I was looking at the disassembly of my version of this in zstd_dfast and I saw that it was using a separate register for matchAddress than for the match pointer in the calling frame. It does this, I guess, because the matchAddress gets potentially mutated by the cmov, but the calling frame's match isn't supposed to be. And the unmodified value of match is used subsequently, if a match is found.

But because match is always only used subsequently if a match is found, and because the cmov only changes the value of matchAddress if the match is invalid, it's actually fine for these to be the same register, and for us to clobber the caller's match if the match fails.

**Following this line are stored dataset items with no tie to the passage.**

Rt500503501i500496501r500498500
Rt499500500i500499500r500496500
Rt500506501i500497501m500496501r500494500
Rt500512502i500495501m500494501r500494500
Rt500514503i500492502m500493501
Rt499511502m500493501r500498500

We can tell the compiler this is ok by rewriting these functions to take the matchAddress by reference rather than by value, and by writing back the result of the cmov into the pointed-to match variable.

E.g.,

MEM_STATIC int
ZSTD_findMatch_cmov4(const BYTE* currentPtr, const BYTE** matchAddressPtr, U32 matchIdx, U32 lowLimit)
{
    const BYTE* matchAddress = *matchAddressPtr;  // <----
    char valid;
    __asm__ (
        "cmp %2, %3\n"
        "setb %1\n"
        "cmovae %4, %0"
        : "+r"(matchAddress), "=r"(valid)
        : "r"(matchIdx), "r"(lowLimit), "r"(currentPtr)
    );
    *matchAddressPtr = matchAddress;  // <----
    return MEM_read32(currentPtr) == MEM_read32(matchAddress) && valid;
}

called like

FORCE_INLINE_TEMPLATE
ZSTD_ALLOW_POINTER_OVERFLOW_ATTR
size_t ZSTD_compressBlock_doubleFast_noDict_generic(
        ZSTD_matchState_t* ms, seqStore_t* seqStore, U32 rep[ZSTD_REP_NUM],
        void const* src, size_t srcSize, U32 const mls /* template */)
{
    ...
    if (ZSTD_findMatch_cmov4(ip, &matchs0, idxs0, prefixLowestIndex)) {
        goto _search_next_long;
    }
    ...
}

This avoids a needless spill & reload that otherwise gets triggered by using an additional register.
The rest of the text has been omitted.